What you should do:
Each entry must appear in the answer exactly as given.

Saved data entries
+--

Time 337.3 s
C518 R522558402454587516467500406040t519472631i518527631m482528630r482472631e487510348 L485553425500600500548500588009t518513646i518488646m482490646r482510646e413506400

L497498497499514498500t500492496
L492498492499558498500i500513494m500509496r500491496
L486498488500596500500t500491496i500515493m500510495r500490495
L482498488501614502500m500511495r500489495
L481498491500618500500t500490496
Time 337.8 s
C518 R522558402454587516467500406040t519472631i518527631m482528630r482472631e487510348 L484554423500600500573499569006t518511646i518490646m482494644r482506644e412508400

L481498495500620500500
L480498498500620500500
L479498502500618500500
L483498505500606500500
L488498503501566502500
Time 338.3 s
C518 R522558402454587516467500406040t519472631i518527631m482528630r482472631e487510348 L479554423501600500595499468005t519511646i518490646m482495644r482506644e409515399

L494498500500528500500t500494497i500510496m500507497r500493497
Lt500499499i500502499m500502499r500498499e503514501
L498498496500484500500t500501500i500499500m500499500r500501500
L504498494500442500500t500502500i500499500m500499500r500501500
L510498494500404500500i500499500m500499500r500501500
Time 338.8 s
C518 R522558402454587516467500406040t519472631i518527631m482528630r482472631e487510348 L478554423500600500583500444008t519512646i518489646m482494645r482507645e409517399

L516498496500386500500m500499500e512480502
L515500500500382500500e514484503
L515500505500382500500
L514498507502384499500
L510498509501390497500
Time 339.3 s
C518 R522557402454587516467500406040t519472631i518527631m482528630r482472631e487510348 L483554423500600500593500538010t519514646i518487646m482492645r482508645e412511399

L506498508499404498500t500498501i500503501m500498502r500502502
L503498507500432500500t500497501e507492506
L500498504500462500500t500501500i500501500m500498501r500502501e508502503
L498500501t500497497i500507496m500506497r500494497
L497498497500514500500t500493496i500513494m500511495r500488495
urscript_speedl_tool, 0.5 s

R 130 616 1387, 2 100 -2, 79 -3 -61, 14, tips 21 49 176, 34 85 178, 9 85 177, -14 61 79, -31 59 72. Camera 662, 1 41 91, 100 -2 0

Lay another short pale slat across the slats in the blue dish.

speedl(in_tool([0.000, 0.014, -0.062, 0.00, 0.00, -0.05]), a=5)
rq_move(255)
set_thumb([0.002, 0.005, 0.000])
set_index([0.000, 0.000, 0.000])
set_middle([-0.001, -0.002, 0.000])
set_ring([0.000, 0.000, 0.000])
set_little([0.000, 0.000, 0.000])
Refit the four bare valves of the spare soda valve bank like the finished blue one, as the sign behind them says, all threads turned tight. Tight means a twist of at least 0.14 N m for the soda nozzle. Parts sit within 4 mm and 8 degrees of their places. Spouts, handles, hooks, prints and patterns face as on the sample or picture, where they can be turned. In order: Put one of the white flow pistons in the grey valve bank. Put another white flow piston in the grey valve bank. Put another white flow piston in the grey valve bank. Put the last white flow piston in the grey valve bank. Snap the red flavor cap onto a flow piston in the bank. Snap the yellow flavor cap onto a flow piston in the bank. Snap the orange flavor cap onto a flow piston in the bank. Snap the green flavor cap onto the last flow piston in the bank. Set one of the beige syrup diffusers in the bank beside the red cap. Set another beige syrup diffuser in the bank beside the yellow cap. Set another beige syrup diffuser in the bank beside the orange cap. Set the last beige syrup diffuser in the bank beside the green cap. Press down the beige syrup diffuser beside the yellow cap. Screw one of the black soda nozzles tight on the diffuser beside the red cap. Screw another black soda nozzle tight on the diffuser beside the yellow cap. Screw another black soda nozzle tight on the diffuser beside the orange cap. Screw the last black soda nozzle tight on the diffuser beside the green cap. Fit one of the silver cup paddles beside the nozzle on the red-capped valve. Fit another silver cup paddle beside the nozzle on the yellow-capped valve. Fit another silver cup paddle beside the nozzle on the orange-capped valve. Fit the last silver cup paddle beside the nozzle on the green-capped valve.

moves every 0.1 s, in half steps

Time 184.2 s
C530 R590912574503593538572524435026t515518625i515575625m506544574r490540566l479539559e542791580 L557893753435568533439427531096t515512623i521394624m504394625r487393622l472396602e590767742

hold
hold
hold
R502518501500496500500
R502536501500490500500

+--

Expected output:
Time 337.3 s
C518 R522558402454587516467500406040t519472631i518527631m482528630r482472631e487510348 L485553425500600500548500588009t518513646i518488646m482490646r482510646e413506400

L497498497499514498500t500492496
L492498492499558498500i500513494m500509496r500491496
L486498488500596500500t500491496i500515493m500510495r500490495
L482498488501614502500m500511495r500489495
L481498491500618500500t500490496
Time 337.8 s
C518 R522558402454587516467500406040t519472631i518527631m482528630r482472631e487510348 L484554423500600500573499569006t518511646i518490646m482494644r482506644e412508400

L481498495500620500500
L480498498500620500500
L479498502500618500500
L483498505500606500500
L488498503501566502500
Time 338.3 s
C518 R522558402454587516467500406040t519472631i518527631m482528630r482472631e487510348 L479554423501600500595499468005t519511646i518490646m482495644r482506644e409515399

L494498500500528500500t500494497i500510496m500507497r500493497
Lt500499499i500502499m500502499r500498499e503514501
L498498496500484500500t500501500i500499500m500499500r500501500
L504498494500442500500t500502500i500499500m500499500r500501500
L510498494500404500500i500499500m500499500r500501500
Time 338.8 s
C518 R522558402454587516467500406040t519472631i518527631m482528630r482472631e487510348 L478554423500600500583500444008t519512646i518489646m482494645r482507645e409517399

L516498496500386500500m500499500e512480502
L515500500500382500500e514484503
L515500505500382500500
L514498507502384499500
L510498509501390497500
Time 339.3 s
C518 R522557402454587516467500406040t519472631i518527631m482528630r482472631e487510348 L483554423500600500593500538010t519514646i518487646m482492645r482508645e412511399

L506498508499404498500t500498501i500503501m500498502r500502502
L503498507500432500500t500497501e507492506
L500498504500462500500t500501500i500501500m500498501r500502501e508502503
L498500501t500497497i500507496m500506497r500494497
L497498497500514500500t500493496i500513494m500511495r500488495
urscript_speedl_tool, 0.5 s

R 130 616 1387, 2 100 -2, 79 -3 -61, 14, tips 21 49 176, 34 85 178, 9 85 177, -14 61 79, -31 59 72. Camera 662, 1 41 91, 100 -2 0

Lay another short pale slat across the slats in the blue dish.

speedl(in_tool([0.000, 0.014, -0.062, 0.00, 0.00, -0.05]), a=5)
rq_move(255)
set_thumb([0.002, 0.005, 0.000])
set_index([0.000, 0.000, 0.000])
set_middle([-0.001, -0.002, 0.000])
set_ring([0.000, 0.000, 0.000])
set_little([0.000, 0.000, 0.000])
Refit the four bare valves of the spare soda valve bank like the finished blue one, as the sign behind them says, all threads turned tight. Tight means a twist of at least 0.14 N m for the soda nozzle. Parts sit within 4 mm and 8 degrees of their places. Spouts, handles, hooks, prints and patterns face as on the sample or picture, where they can be turned. In order: Put one of the white flow pistons in the grey valve bank. Put another white flow piston in the grey valve bank. Put another white flow piston in the grey valve bank. Put the last white flow piston in the grey valve bank. Snap the red flavor cap onto a flow piston in the bank. Snap the yellow flavor cap onto a flow piston in the bank. Snap the orange flavor cap onto a flow piston in the bank. Snap the green flavor cap onto the last flow piston in the bank. Set one of the beige syrup diffusers in the bank beside the red cap. Set another beige syrup diffuser in the bank beside the yellow cap. Set another beige syrup diffuser in the bank beside the orange cap. Set the last beige syrup diffuser in the bank beside the green cap. Press down the beige syrup diffuser beside the yellow cap. Screw one of the black soda nozzles tight on the diffuser beside the red cap. Screw another black soda nozzle tight on the diffuser beside the yellow cap. Screw another black soda nozzle tight on the diffuser beside the orange cap. Screw the last black soda nozzle tight on the diffuser beside the green cap. Fit one of the silver cup paddles beside the nozzle on the red-capped valve. Fit another silver cup paddle beside the nozzle on the yellow-capped valve. Fit another silver cup paddle beside the nozzle on the orange-capped valve. Fit the last silver cup paddle beside the nozzle on the green-capped valve.

moves every 0.1 s, in half steps

Time 184.2 s
C530 R590912574503593538572524435026t515518625i515575625m506544574r490540566l479539559e542791580 L557893753435568533439427531096t515512623i521394624m504394625r487393622l472396602e590767742

hold
hold
hold
R502518501500496500500
R502536501500490500500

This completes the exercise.